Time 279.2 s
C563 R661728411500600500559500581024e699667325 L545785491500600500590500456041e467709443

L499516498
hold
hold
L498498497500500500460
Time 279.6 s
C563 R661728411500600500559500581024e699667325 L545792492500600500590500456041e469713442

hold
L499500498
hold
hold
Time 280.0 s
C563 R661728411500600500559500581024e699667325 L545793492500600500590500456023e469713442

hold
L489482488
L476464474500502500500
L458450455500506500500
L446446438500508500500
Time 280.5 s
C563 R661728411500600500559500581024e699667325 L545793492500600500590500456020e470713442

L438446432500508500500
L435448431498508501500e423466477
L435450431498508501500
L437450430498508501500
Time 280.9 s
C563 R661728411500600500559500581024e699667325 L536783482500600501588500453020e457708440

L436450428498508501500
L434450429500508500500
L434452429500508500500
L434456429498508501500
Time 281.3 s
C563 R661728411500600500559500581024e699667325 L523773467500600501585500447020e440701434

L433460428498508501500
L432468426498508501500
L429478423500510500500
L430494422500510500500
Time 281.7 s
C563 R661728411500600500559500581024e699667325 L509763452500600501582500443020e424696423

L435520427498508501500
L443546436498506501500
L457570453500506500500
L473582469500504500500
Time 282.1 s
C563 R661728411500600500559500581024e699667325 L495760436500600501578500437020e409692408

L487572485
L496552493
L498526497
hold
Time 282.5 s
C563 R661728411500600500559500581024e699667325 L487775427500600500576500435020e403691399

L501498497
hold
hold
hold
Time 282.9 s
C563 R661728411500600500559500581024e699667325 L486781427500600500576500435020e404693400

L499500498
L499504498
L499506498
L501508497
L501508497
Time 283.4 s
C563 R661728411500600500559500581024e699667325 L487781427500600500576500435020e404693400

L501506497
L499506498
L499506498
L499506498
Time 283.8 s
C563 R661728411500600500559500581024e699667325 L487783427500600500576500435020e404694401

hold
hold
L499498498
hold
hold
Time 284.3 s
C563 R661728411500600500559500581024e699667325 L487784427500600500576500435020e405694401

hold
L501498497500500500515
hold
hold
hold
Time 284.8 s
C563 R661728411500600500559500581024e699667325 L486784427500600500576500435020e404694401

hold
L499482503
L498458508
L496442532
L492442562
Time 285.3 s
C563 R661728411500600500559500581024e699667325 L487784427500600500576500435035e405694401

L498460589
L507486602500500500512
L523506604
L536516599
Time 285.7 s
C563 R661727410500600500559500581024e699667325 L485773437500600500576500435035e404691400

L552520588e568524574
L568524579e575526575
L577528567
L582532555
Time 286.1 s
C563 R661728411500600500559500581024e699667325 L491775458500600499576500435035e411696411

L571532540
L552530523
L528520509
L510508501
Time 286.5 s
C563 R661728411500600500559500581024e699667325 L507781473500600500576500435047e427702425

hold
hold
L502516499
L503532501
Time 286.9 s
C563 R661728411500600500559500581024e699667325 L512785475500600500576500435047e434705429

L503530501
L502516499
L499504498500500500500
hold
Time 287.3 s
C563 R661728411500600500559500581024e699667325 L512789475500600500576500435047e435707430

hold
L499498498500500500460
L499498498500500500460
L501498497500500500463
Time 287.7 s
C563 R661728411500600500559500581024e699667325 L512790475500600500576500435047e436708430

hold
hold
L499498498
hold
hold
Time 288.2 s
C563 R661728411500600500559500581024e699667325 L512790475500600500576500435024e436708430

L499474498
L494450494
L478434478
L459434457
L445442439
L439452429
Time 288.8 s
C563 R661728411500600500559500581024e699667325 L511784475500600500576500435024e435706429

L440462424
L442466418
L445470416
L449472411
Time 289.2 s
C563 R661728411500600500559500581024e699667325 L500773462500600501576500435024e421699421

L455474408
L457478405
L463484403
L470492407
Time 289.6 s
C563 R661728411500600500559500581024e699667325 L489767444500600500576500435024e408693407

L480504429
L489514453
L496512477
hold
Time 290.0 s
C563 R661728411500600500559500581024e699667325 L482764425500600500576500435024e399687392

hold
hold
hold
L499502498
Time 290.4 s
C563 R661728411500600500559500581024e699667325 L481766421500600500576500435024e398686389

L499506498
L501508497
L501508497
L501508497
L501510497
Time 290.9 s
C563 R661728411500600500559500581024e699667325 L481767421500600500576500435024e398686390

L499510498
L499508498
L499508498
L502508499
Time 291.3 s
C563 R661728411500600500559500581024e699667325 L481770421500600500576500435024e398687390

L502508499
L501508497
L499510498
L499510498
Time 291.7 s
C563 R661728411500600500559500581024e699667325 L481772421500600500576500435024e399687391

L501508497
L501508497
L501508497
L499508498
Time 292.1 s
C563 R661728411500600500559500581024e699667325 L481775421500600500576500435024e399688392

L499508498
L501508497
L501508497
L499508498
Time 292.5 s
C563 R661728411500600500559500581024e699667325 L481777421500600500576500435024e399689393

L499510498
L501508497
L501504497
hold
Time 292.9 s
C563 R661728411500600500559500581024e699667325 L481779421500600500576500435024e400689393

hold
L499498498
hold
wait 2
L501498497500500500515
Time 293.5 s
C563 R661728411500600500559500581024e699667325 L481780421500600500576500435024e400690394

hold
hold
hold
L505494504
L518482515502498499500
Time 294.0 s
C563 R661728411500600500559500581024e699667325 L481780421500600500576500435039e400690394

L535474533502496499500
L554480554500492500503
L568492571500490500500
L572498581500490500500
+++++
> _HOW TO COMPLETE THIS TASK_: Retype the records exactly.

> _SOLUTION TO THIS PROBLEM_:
Time 279.2 s
C563 R661728411500600500559500581024e699667325 L545785491500600500590500456041e467709443

L499516498
hold
hold
L498498497500500500460
Time 279.6 s
C563 R661728411500600500559500581024e699667325 L545792492500600500590500456041e469713442

hold
L499500498
hold
hold
Time 280.0 s
C563 R661728411500600500559500581024e699667325 L545793492500600500590500456023e469713442

hold
L489482488
L476464474500502500500
L458450455500506500500
L446446438500508500500
Time 280.5 s
C563 R661728411500600500559500581024e699667325 L545793492500600500590500456020e470713442

L438446432500508500500
L435448431498508501500e423466477
L435450431498508501500
L437450430498508501500
Time 280.9 s
C563 R661728411500600500559500581024e699667325 L536783482500600501588500453020e457708440

L436450428498508501500
L434450429500508500500
L434452429500508500500
L434456429498508501500
Time 281.3 s
C563 R661728411500600500559500581024e699667325 L523773467500600501585500447020e440701434

L433460428498508501500
L432468426498508501500
L429478423500510500500
L430494422500510500500
Time 281.7 s
C563 R661728411500600500559500581024e699667325 L509763452500600501582500443020e424696423

L435520427498508501500
L443546436498506501500
L457570453500506500500
L473582469500504500500
Time 282.1 s
C563 R661728411500600500559500581024e699667325 L495760436500600501578500437020e409692408

L487572485
L496552493
L498526497
hold
Time 282.5 s
C563 R661728411500600500559500581024e699667325 L487775427500600500576500435020e403691399

L501498497
hold
hold
hold
Time 282.9 s
C563 R661728411500600500559500581024e699667325 L486781427500600500576500435020e404693400

L499500498
L499504498
L499506498
L501508497
L501508497
Time 283.4 s
C563 R661728411500600500559500581024e699667325 L487781427500600500576500435020e404693400

L501506497
L499506498
L499506498
L499506498
Time 283.8 s
C563 R661728411500600500559500581024e699667325 L487783427500600500576500435020e404694401

hold
hold
L499498498
hold
hold
Time 284.3 s
C563 R661728411500600500559500581024e699667325 L487784427500600500576500435020e405694401

hold
L501498497500500500515
hold
hold
hold
Time 284.8 s
C563 R661728411500600500559500581024e699667325 L486784427500600500576500435020e404694401

hold
L499482503
L498458508
L496442532
L492442562
Time 285.3 s
C563 R661728411500600500559500581024e699667325 L487784427500600500576500435035e405694401

L498460589
L507486602500500500512
L523506604
L536516599
Time 285.7 s
C563 R661727410500600500559500581024e699667325 L485773437500600500576500435035e404691400

L552520588e568524574
L568524579e575526575
L577528567
L582532555
Time 286.1 s
C563 R661728411500600500559500581024e699667325 L491775458500600499576500435035e411696411

L571532540
L552530523
L528520509
L510508501
Time 286.5 s
C563 R661728411500600500559500581024e699667325 L507781473500600500576500435047e427702425

hold
hold
L502516499
L503532501
Time 286.9 s
C563 R661728411500600500559500581024e699667325 L512785475500600500576500435047e434705429

L503530501
L502516499
L499504498500500500500
hold
Time 287.3 s
C563 R661728411500600500559500581024e699667325 L512789475500600500576500435047e435707430

hold
L499498498500500500460
L499498498500500500460
L501498497500500500463
Time 287.7 s
C563 R661728411500600500559500581024e699667325 L512790475500600500576500435047e436708430

hold
hold
L499498498
hold
hold
Time 288.2 s
C563 R661728411500600500559500581024e699667325 L512790475500600500576500435024e436708430

L499474498
L494450494
L478434478
L459434457
L445442439
L439452429
Time 288.8 s
C563 R661728411500600500559500581024e699667325 L511784475500600500576500435024e435706429

L440462424
L442466418
L445470416
L449472411
Time 289.2 s
C563 R661728411500600500559500581024e699667325 L500773462500600501576500435024e421699421

L455474408
L457478405
L463484403
L470492407
Time 289.6 s
C563 R661728411500600500559500581024e699667325 L489767444500600500576500435024e408693407

L480504429
L489514453
L496512477
hold
Time 290.0 s
C563 R661728411500600500559500581024e699667325 L482764425500600500576500435024e399687392

hold
hold
hold
L499502498
Time 290.4 s
C563 R661728411500600500559500581024e699667325 L481766421500600500576500435024e398686389

L499506498
L501508497
L501508497
L501508497
L501510497
Time 290.9 s
C563 R661728411500600500559500581024e699667325 L481767421500600500576500435024e398686390

L499510498
L499508498
L499508498
L502508499
Time 291.3 s
C563 R661728411500600500559500581024e699667325 L481770421500600500576500435024e398687390

L502508499
L501508497
L499510498
L499510498
Time 291.7 s
C563 R661728411500600500559500581024e699667325 L481772421500600500576500435024e399687391

L501508497
L501508497
L501508497
L499508498
Time 292.1 s
C563 R661728411500600500559500581024e699667325 L481775421500600500576500435024e399688392

L499508498
L501508497
L501508497
L499508498
Time 292.5 s
C563 R661728411500600500559500581024e699667325 L481777421500600500576500435024e399689393

L499510498
L501508497
L501504497
hold
Time 292.9 s
C563 R661728411500600500559500581024e699667325 L481779421500600500576500435024e400689393

hold
L499498498
hold
wait 2
L501498497500500500515
Time 293.5 s
C563 R661728411500600500559500581024e699667325 L481780421500600500576500435024e400690394

hold
hold
hold
L505494504
L518482515502498499500
Time 294.0 s
C563 R661728411500600500559500581024e699667325 L481780421500600500576500435039e400690394

L535474533502496499500
L554480554500492500503
L568492571500490500500
L572498581500490500500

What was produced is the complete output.